Am 10. November 2012 besuchten wir mit einer Gruppe interessierter Bürger die Naturbegräbnisstätte TRIFELSRUHE in Annweiler/Pfalz.
Der dortige kommunale Förster Harald Düx ist Geschäftsführer der TRIFELSRUHE. Er zeigte und erklärte uns die Entstehung, den Werdegang und die Besonderheiten dieser Naturbegräbnisstätte anschaulich und interessant.

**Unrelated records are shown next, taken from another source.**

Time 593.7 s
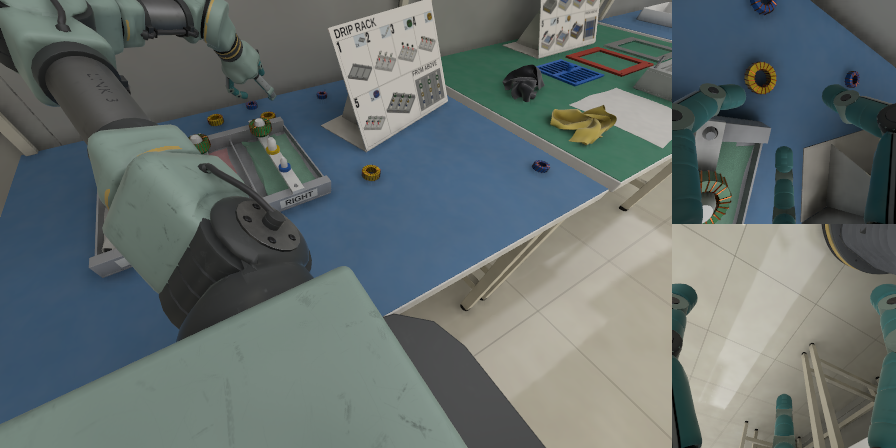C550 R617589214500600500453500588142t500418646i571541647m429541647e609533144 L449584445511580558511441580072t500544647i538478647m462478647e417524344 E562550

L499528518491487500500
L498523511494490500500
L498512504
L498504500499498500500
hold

Wir waren sehr beeindruckt – nicht nur von dem Gedanken der Urnenbeisetzung auf einer Naturbegräbnisstätte, sondern auch von der Ruhe, der Kraft und dem Frieden, der von diesem naturnahen und parkähnlichen Wald ausging (trotz Regen ohne Unterlass).Parallel zu unseren vorhandenen Friedhöfen sehen wir diese Art der Bestattung als ein Zukunftsthema, auch für unsere Gemeinde, an.

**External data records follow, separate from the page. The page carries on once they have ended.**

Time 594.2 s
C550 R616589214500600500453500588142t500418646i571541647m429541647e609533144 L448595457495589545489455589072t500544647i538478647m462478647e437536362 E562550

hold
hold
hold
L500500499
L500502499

Hier einige unserer Eindrücke:
Ralf Linn: Neben der eindrucksvollen Stimmung in dem Friedwald, die für mich eine ganz besondere und andere war als auf einem Friedhof, war für mich insbesondere die Idee des Lebensbaums interessant, d.h. dass man sich einen Baum pflanzen lassen kann, der uns dann im Leben begleitet, mit uns wächst und dann die letzte Ruhestätte wird.
Petra Schommer
: In den letzten Wochen hat sich manches Gespräch über dieses Thema ergeben. Ich bin sehr erstaunt, dass sich viele Bürger unserer Gemeinde bereits zu Lebzeiten einen Platz in einem Ruheforst gekauft haben, oder bereits dort beigesetzt wurden.
Theo Schommer
: Für mich ist der Gedanke der naturnahen Bestattung eine logische Folge, da sich so der Kreislauf des Lebens schließt.
Rainer Stablo
: Der Besuch der Trifelsruhe hat mich sehr darin bestärkt, weiterhin für eine naturnahe, kommunale Wald-Begräbnisstätte in unserer waldreichen Gemeinde Morbach zu werben.
Renate Tresch
: Ein Ruheforst oder ein Friedwald fehlt in der Einheitsgemeinde Morbach, es ist eine Alternative zu den gemeindlichen und kirchlichen Friedhöfen.
Ulrich Wilbert
: Ich sehe das Angebot naturnaher Bestattungen nicht als Konkurrenz, sondern im Gegenteil als Ergänzung zu den bestehenden kommunalen oder kirchlichen Friedhöfen. In der heutigen Zeit, in der die Arbeitsplätze immer seltener heimatnah liegen, entfällt durch ein solches Angebot auch das oftmals bestehende Problem der Grabpflege, durch auswärts wohnende Angehörige oder durch ältere, oftmals auch später körperlich beeinträchtigte Menschen.

Foto Gruppe
Ein Teil unserer Besuchergruppe in der Andachtsstätte "Blattwerk". Aber natürlich kann die Beerdigungsmesse auch in einer Kirche gefeiert werden, und anschließend erfolgt die Beisetzung der Urne in der Naturbegräbnisstätte.

Foto Stein

In Annweiler können Urnen nicht nur um einen Baum, sondern auch z.B. um einen Sandsteinfindling beigesetzt werden. Auf die Metallblätter (im Vordergrund auf dem Stein) kann z.B. ein christliches Symbol, Name, Geburts- und Sterbetag des Verstorbenen, und ein Spruch geprägt werden.